Oats are a common but poorly regarded feed grain on the Prairies. Barley is by the far the favourite of most livestock feeders, followed by imported corn. But if farmers fed a lot of their oats at home this year they could draw down the surplus overhanging the market.
Year end stocks are forecast at 1.2 million tonnes. That’s worrisome for growers, because oat prices are low compared to other crops and if overall crop prices drop, oats could fall to the bottom.
Oat prices might seem good compared to historical norms, said Strychar, but that disguises how the crop has slipped compared to barley. Last crop year oats drew a $53 per tonne premium to barley, but now they are at a $29 per tonne discount to barley. That’s a drop of more than $80 in relative value.
Oats haven’t traded at such a discount since 2000.
It could get worse. Strychar said commercial oat buyers have mostly filled their needs until spring.
Strychar said many farmers contracted a lot of production last winter and spring and are delivering that grain now, but when the ocean of unpriced grain hits the cash market it could swamp it, putting farmers in the now-unfamiliar position of being price-takers.
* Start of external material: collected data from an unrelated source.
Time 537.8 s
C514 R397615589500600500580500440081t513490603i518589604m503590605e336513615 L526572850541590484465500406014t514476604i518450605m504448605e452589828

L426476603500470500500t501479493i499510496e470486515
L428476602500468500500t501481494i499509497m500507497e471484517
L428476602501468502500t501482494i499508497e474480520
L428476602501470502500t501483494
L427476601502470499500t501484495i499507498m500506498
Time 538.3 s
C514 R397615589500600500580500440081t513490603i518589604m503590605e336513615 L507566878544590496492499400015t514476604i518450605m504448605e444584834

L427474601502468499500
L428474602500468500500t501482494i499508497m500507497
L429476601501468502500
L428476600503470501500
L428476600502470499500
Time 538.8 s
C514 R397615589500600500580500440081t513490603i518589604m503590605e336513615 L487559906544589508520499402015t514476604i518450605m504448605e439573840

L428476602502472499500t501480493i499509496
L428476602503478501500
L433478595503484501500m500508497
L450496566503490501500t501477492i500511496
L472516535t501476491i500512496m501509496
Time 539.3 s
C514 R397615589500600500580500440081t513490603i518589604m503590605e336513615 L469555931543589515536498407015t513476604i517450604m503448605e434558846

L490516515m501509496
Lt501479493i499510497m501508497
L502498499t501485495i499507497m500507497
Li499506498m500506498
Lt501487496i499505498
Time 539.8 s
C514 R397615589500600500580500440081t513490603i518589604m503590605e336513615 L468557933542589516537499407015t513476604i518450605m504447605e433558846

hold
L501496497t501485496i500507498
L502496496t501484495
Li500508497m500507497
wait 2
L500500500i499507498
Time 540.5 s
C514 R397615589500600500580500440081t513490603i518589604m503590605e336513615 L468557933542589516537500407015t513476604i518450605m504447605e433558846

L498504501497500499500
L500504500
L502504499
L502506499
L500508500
“Growers have had six good years, but it’s flipped,” said Strychar.
“Growers are going to be chasing the demand, not the other way around like they’re used to.”
The best hope for growers is that they use up a lot of their oats on their own farms, feeding it to their animals.
That could shave ending stocks to one million tonnes from the forecast of 1.2 million, Strychar said. It’s still more than the five year average of 800,000 tonnes, but not as price drepressing.
In response to continuing weak relative prices for oats, Strychar expects to see 2008 seeded acreage drop about five percent.